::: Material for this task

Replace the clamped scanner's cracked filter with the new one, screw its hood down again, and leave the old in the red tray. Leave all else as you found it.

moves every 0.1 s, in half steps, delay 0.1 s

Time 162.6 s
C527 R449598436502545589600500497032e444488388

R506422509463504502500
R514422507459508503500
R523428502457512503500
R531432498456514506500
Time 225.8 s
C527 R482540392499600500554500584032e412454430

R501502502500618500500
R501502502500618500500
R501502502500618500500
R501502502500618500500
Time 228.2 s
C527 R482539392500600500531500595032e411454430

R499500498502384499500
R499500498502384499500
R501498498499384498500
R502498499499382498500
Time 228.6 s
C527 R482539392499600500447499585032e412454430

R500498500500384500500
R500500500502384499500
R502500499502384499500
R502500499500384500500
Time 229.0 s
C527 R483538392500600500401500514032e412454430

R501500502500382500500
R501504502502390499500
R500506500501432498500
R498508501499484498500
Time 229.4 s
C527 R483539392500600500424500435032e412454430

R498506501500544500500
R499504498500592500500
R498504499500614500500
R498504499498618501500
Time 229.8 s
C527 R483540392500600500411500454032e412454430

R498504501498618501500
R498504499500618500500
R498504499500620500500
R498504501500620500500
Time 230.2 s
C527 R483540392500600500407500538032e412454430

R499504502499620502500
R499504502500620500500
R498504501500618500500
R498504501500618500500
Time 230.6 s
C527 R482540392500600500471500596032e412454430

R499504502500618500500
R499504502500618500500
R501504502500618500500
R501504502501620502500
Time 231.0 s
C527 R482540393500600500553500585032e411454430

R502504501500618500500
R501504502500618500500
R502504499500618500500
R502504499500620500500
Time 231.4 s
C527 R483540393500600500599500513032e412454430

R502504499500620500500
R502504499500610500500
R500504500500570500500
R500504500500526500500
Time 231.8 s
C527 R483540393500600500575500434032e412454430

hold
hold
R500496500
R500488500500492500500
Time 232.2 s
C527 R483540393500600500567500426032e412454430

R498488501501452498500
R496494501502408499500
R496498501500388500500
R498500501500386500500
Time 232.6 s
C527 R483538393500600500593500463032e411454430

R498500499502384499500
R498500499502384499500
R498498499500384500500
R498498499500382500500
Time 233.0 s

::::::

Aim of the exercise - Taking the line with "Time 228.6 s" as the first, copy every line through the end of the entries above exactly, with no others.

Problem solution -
Time 228.6 s
C527 R482539392499600500447499585032e412454430

R500498500500384500500
R500500500502384499500
R502500499502384499500
R502500499500384500500
Time 229.0 s
C527 R483538392500600500401500514032e412454430

R501500502500382500500
R501504502502390499500
R500506500501432498500
R498508501499484498500
Time 229.4 s
C527 R483539392500600500424500435032e412454430

R498506501500544500500
R499504498500592500500
R498504499500614500500
R498504499498618501500
Time 229.8 s
C527 R483540392500600500411500454032e412454430

R498504501498618501500
R498504499500618500500
R498504499500620500500
R498504501500620500500
Time 230.2 s
C527 R483540392500600500407500538032e412454430

R499504502499620502500
R499504502500620500500
R498504501500618500500
R498504501500618500500
Time 230.6 s
C527 R482540392500600500471500596032e412454430

R499504502500618500500
R499504502500618500500
R501504502500618500500
R501504502501620502500
Time 231.0 s
C527 R482540393500600500553500585032e411454430

R502504501500618500500
R501504502500618500500
R502504499500618500500
R502504499500620500500
Time 231.4 s
C527 R483540393500600500599500513032e412454430

R502504499500620500500
R502504499500610500500
R500504500500570500500
R500504500500526500500
Time 231.8 s
C527 R483540393500600500575500434032e412454430

hold
hold
R500496500
R500488500500492500500
Time 232.2 s
C527 R483540393500600500567500426032e412454430

R498488501501452498500
R496494501502408499500
R496498501500388500500
R498500501500386500500
Time 232.6 s
C527 R483538393500600500593500463032e411454430

R498500499502384499500
R498500499502384499500
R498498499500384500500
R498498499500382500500
Time 233.0 s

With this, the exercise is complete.